Review | Songlines

A Thousand Cranes

Top of the World

Rating: ★★★★★

View album and artist details

Album and Artist Details

Artist/band:

Çiğdem Aslan

Label:

Asphalt Tango

Jan/Feb/2017

Çiğdem Aslan is a Turkish-born, Hackney-based singer who first came to my attention when she joined She’Koyokh, the fabulous Balkan klezmer band who enliven London's live music scene. Aslan remains a member of She’Koyokh but on her solo albums – 2013's Mortissa and this follow-up – she shifts direction, remaining in the Balkans but exploring rebetika, the music of Asia Minor that once delighted listeners from Athens to Anatolia. Since Greece's failed invasion of Turkey in 1917 (and the subsequent exchange of populations) rebetika has often been termed ‘the Greek blues’; Aslan, aware its roots are mixed, lets Middle Eastern flavours seep into the music and, in doing so, creates extraordinarily beautiful music. Where her debut album Mortissa was a very capable introduction, here she sounds far more confident, a singer working at the top of her game, and the sublime musicians dig deep to create exquisite textures.

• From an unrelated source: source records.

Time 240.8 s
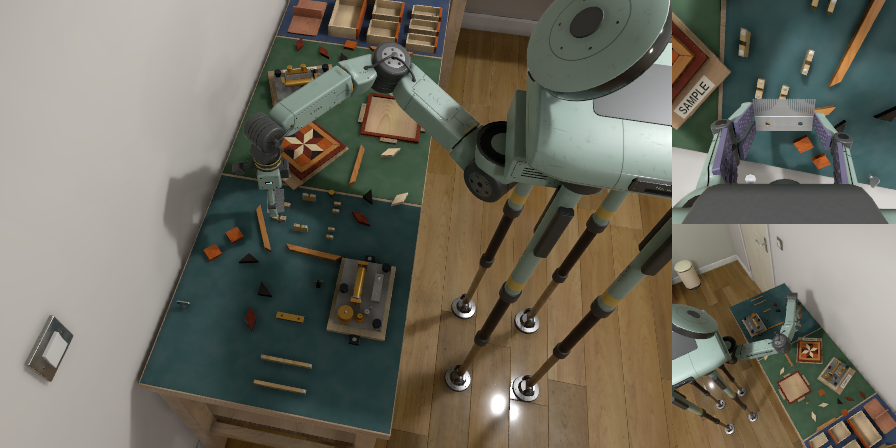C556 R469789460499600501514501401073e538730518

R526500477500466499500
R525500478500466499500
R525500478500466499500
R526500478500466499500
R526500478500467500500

All the while Aslan sings up a storm, equally capable of skipping through a fast tempo on ‘Lingo Lingo Şişeler’ or brooding intensely on ‘Kardiokleftra’. Recorded at Athens’ historic AntArt studio and beautifully packaged, A Thousand Cranes is a magnificent gesture towards proving Greek-Turkish culture is more similar than different; it is also an album of wild, haunted beauty.